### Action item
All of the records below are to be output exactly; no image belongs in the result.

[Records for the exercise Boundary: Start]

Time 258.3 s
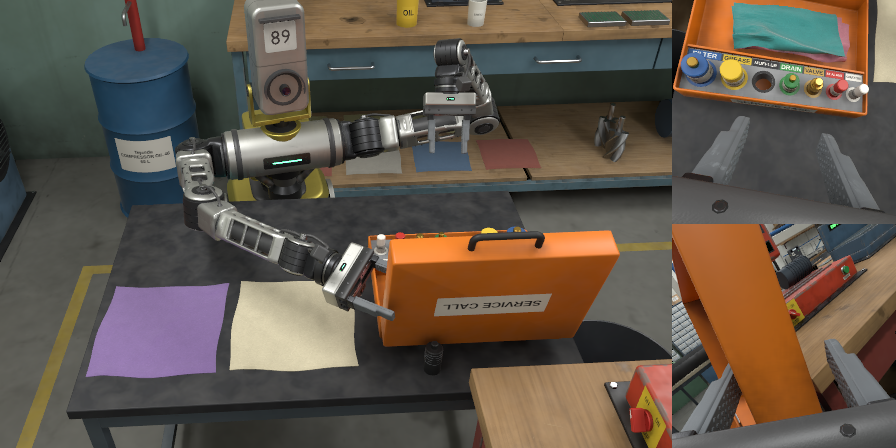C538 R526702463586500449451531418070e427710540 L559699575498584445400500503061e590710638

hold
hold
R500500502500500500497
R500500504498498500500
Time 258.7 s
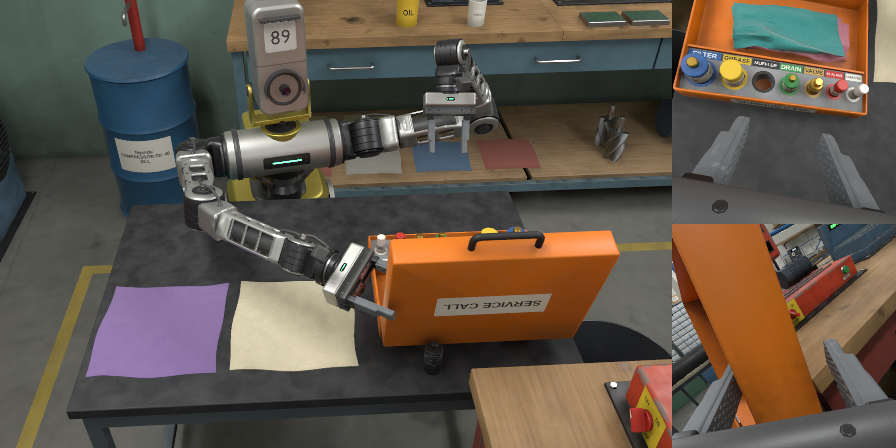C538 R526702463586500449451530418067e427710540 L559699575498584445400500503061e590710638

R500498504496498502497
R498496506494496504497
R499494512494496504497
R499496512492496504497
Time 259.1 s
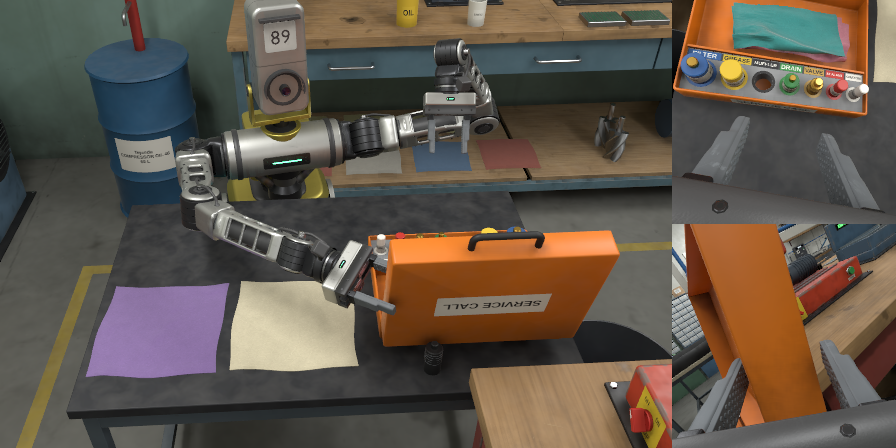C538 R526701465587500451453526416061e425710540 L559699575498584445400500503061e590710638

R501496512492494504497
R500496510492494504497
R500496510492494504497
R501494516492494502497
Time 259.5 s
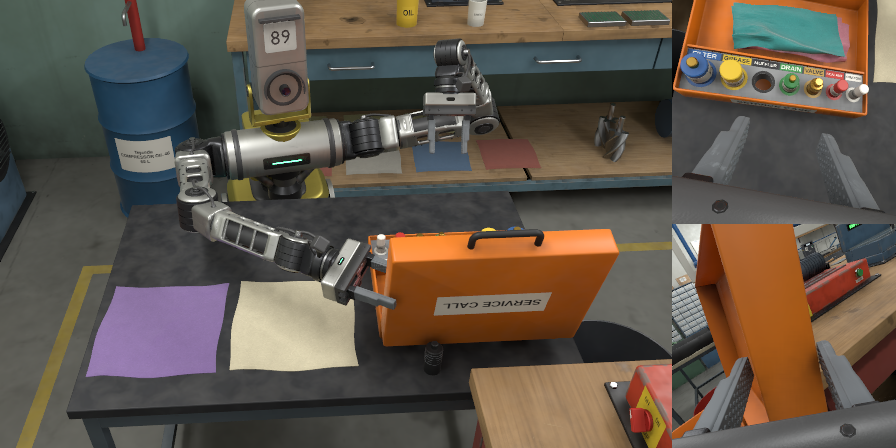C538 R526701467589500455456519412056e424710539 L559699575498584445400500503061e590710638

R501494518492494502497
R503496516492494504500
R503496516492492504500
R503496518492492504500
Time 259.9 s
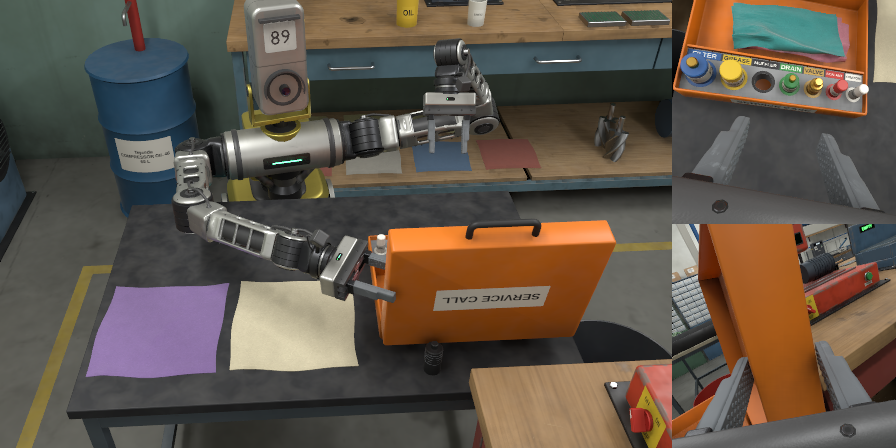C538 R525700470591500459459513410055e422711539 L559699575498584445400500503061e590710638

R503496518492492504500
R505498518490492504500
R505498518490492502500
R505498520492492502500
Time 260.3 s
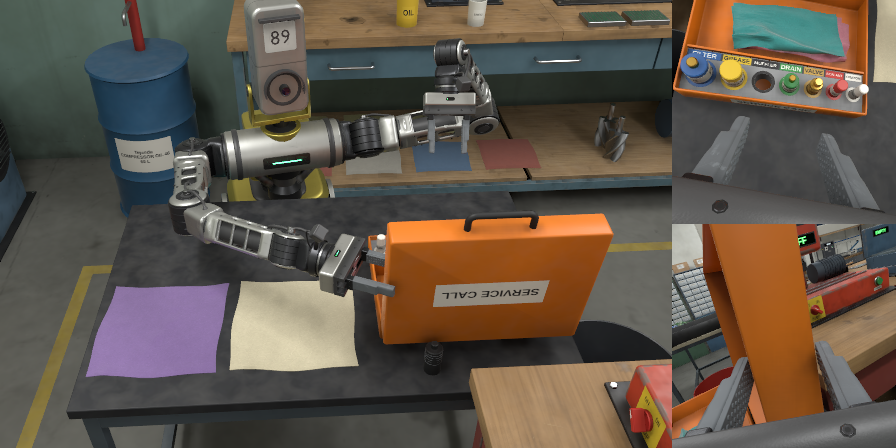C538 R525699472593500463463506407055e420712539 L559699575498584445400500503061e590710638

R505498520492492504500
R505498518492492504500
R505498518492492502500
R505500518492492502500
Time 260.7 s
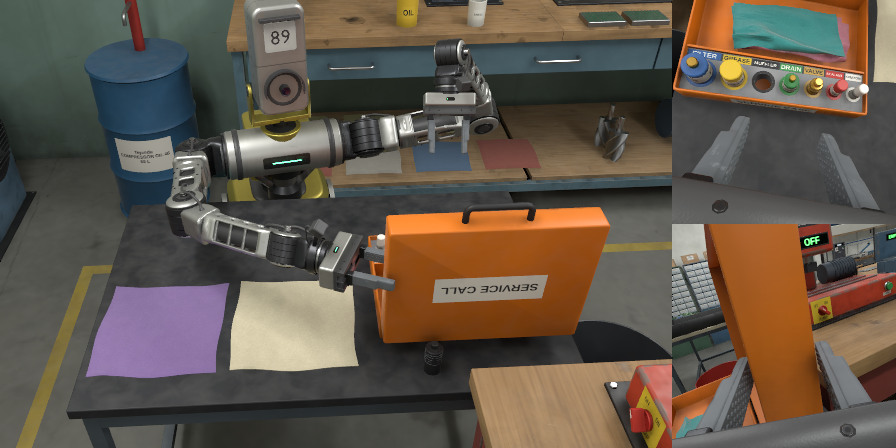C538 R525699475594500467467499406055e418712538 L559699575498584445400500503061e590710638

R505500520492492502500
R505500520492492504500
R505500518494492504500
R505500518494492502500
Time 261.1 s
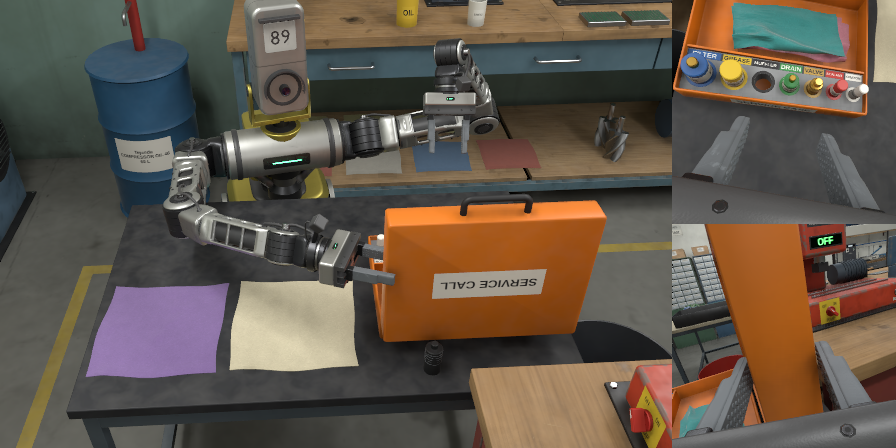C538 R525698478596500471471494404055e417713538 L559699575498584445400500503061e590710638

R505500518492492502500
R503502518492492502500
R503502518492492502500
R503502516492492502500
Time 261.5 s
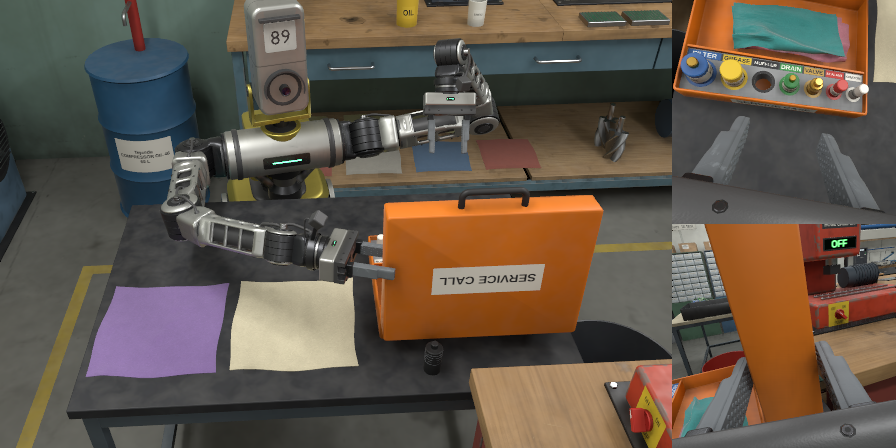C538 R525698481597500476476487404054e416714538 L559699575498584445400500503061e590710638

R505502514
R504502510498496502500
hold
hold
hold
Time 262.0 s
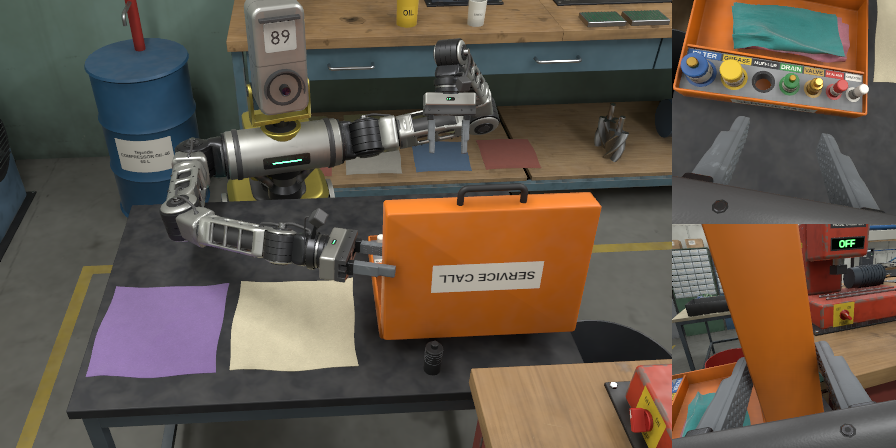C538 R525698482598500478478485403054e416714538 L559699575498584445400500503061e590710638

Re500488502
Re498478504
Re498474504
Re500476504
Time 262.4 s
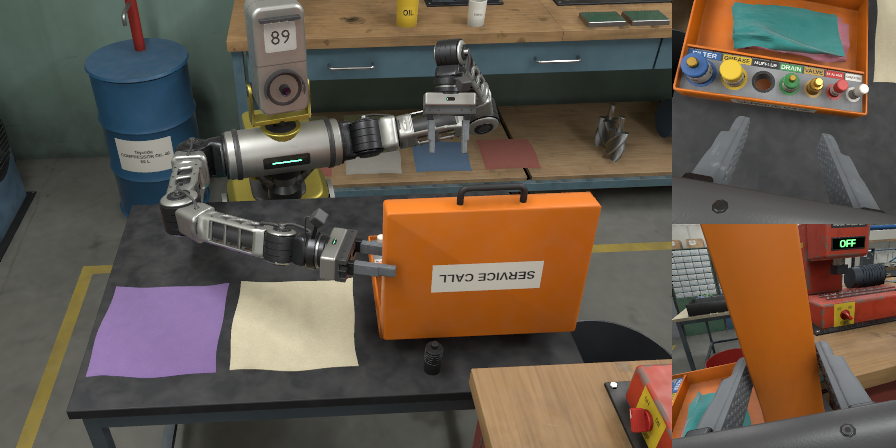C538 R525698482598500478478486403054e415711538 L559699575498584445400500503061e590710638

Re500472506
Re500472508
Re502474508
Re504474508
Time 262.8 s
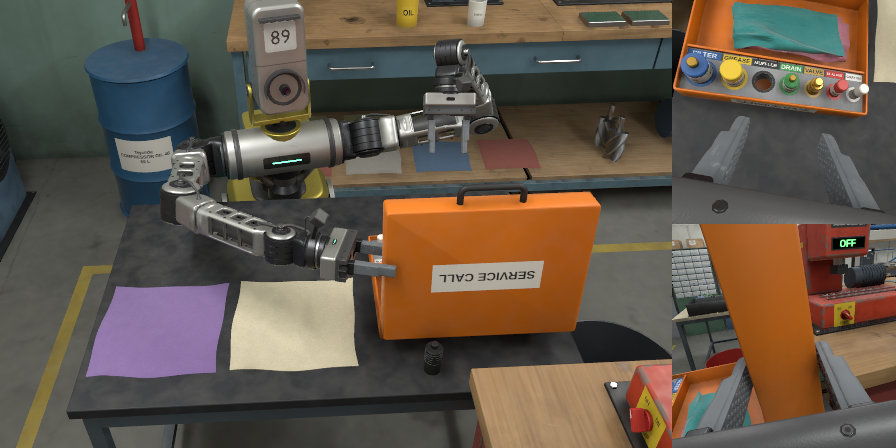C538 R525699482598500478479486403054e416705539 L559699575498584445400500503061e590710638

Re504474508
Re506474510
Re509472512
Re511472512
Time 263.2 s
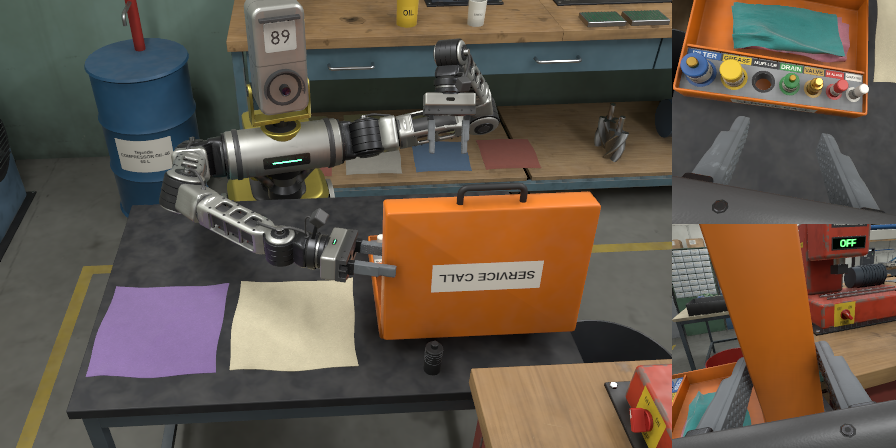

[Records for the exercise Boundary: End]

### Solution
Time 258.3 s
C538 R526702463586500449451531418070e427710540 L559699575498584445400500503061e590710638

hold
hold
R500500502500500500497
R500500504498498500500
Time 258.7 s
C538 R526702463586500449451530418067e427710540 L559699575498584445400500503061e590710638

R500498504496498502497
R498496506494496504497
R499494512494496504497
R499496512492496504497
Time 259.1 s
C538 R526701465587500451453526416061e425710540 L559699575498584445400500503061e590710638

R501496512492494504497
R500496510492494504497
R500496510492494504497
R501494516492494502497
Time 259.5 s
C538 R526701467589500455456519412056e424710539 L559699575498584445400500503061e590710638

R501494518492494502497
R503496516492494504500
R503496516492492504500
R503496518492492504500
Time 259.9 s
C538 R525700470591500459459513410055e422711539 L559699575498584445400500503061e590710638

R503496518492492504500
R505498518490492504500
R505498518490492502500
R505498520492492502500
Time 260.3 s
C538 R525699472593500463463506407055e420712539 L559699575498584445400500503061e590710638

R505498520492492504500
R505498518492492504500
R505498518492492502500
R505500518492492502500
Time 260.7 s
C538 R525699475594500467467499406055e418712538 L559699575498584445400500503061e590710638

R505500520492492502500
R505500520492492504500
R505500518494492504500
R505500518494492502500
Time 261.1 s
C538 R525698478596500471471494404055e417713538 L559699575498584445400500503061e590710638

R505500518492492502500
R503502518492492502500
R503502518492492502500
R503502516492492502500
Time 261.5 s
C538 R525698481597500476476487404054e416714538 L559699575498584445400500503061e590710638

R505502514
R504502510498496502500
hold
hold
hold
Time 262.0 s
C538 R525698482598500478478485403054e416714538 L559699575498584445400500503061e590710638

Re500488502
Re498478504
Re498474504
Re500476504
Time 262.4 s
C538 R525698482598500478478486403054e415711538 L559699575498584445400500503061e590710638

Re500472506
Re500472508
Re502474508
Re504474508
Time 262.8 s
C538 R525699482598500478479486403054e416705539 L559699575498584445400500503061e590710638

Re504474508
Re506474510
Re509472512
Re511472512
Time 263.2 s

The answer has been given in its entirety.